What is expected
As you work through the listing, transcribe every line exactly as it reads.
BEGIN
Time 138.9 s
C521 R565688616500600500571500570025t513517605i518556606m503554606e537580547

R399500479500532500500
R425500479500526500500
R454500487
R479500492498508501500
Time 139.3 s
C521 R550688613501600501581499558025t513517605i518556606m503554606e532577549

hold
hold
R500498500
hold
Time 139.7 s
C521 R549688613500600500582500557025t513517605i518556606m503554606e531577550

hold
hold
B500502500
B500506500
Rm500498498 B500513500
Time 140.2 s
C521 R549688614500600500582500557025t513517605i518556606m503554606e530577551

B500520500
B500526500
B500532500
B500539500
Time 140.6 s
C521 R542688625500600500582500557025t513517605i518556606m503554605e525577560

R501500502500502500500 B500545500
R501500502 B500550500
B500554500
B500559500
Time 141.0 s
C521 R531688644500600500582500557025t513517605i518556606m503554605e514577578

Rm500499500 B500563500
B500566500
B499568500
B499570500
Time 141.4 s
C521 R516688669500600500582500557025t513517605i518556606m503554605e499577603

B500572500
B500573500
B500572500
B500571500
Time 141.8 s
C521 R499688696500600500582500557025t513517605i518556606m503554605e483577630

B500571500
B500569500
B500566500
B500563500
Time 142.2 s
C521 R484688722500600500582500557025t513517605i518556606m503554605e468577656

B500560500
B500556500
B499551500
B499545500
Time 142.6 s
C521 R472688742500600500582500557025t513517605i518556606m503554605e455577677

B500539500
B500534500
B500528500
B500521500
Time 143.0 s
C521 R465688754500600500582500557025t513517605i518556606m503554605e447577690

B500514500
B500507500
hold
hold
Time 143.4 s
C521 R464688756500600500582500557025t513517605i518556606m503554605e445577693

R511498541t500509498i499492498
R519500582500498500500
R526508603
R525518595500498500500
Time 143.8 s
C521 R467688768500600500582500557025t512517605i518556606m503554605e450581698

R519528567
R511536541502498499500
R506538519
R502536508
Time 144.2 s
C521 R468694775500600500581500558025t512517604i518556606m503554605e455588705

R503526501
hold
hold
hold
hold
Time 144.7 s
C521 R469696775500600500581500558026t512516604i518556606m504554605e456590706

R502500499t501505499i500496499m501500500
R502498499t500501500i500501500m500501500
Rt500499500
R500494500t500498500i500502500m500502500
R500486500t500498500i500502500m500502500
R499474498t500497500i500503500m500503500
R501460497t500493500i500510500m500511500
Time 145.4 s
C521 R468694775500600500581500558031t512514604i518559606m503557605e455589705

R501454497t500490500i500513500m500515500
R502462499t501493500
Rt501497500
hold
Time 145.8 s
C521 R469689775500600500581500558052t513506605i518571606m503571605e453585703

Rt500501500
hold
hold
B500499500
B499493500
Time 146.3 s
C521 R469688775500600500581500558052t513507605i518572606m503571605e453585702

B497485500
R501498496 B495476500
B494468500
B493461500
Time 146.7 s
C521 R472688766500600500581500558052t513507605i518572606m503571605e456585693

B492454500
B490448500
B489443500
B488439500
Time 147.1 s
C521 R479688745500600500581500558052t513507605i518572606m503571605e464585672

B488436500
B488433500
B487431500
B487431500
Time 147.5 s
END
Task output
Time 138.9 s
C521 R565688616500600500571500570025t513517605i518556606m503554606e537580547

R399500479500532500500
R425500479500526500500
R454500487
R479500492498508501500
Time 139.3 s
C521 R550688613501600501581499558025t513517605i518556606m503554606e532577549

hold
hold
R500498500
hold
Time 139.7 s
C521 R549688613500600500582500557025t513517605i518556606m503554606e531577550

hold
hold
B500502500
B500506500
Rm500498498 B500513500
Time 140.2 s
C521 R549688614500600500582500557025t513517605i518556606m503554606e530577551

B500520500
B500526500
B500532500
B500539500
Time 140.6 s
C521 R542688625500600500582500557025t513517605i518556606m503554605e525577560

R501500502500502500500 B500545500
R501500502 B500550500
B500554500
B500559500
Time 141.0 s
C521 R531688644500600500582500557025t513517605i518556606m503554605e514577578

Rm500499500 B500563500
B500566500
B499568500
B499570500
Time 141.4 s
C521 R516688669500600500582500557025t513517605i518556606m503554605e499577603

B500572500
B500573500
B500572500
B500571500
Time 141.8 s
C521 R499688696500600500582500557025t513517605i518556606m503554605e483577630

B500571500
B500569500
B500566500
B500563500
Time 142.2 s
C521 R484688722500600500582500557025t513517605i518556606m503554605e468577656

B500560500
B500556500
B499551500
B499545500
Time 142.6 s
C521 R472688742500600500582500557025t513517605i518556606m503554605e455577677

B500539500
B500534500
B500528500
B500521500
Time 143.0 s
C521 R465688754500600500582500557025t513517605i518556606m503554605e447577690

B500514500
B500507500
hold
hold
Time 143.4 s
C521 R464688756500600500582500557025t513517605i518556606m503554605e445577693

R511498541t500509498i499492498
R519500582500498500500
R526508603
R525518595500498500500
Time 143.8 s
C521 R467688768500600500582500557025t512517605i518556606m503554605e450581698

R519528567
R511536541502498499500
R506538519
R502536508
Time 144.2 s
C521 R468694775500600500581500558025t512517604i518556606m503554605e455588705

R503526501
hold
hold
hold
hold
Time 144.7 s
C521 R469696775500600500581500558026t512516604i518556606m504554605e456590706

R502500499t501505499i500496499m501500500
R502498499t500501500i500501500m500501500
Rt500499500
R500494500t500498500i500502500m500502500
R500486500t500498500i500502500m500502500
R499474498t500497500i500503500m500503500
R501460497t500493500i500510500m500511500
Time 145.4 s
C521 R468694775500600500581500558031t512514604i518559606m503557605e455589705

R501454497t500490500i500513500m500515500
R502462499t501493500
Rt501497500
hold
Time 145.8 s
C521 R469689775500600500581500558052t513506605i518571606m503571605e453585703

Rt500501500
hold
hold
B500499500
B499493500
Time 146.3 s
C521 R469688775500600500581500558052t513507605i518572606m503571605e453585702

B497485500
R501498496 B495476500
B494468500
B493461500
Time 146.7 s
C521 R472688766500600500581500558052t513507605i518572606m503571605e456585693

B492454500
B490448500
B489443500
B488439500
Time 147.1 s
C521 R479688745500600500581500558052t513507605i518572606m503571605e464585672

B488436500
B488433500
B487431500
B487431500
Time 147.5 s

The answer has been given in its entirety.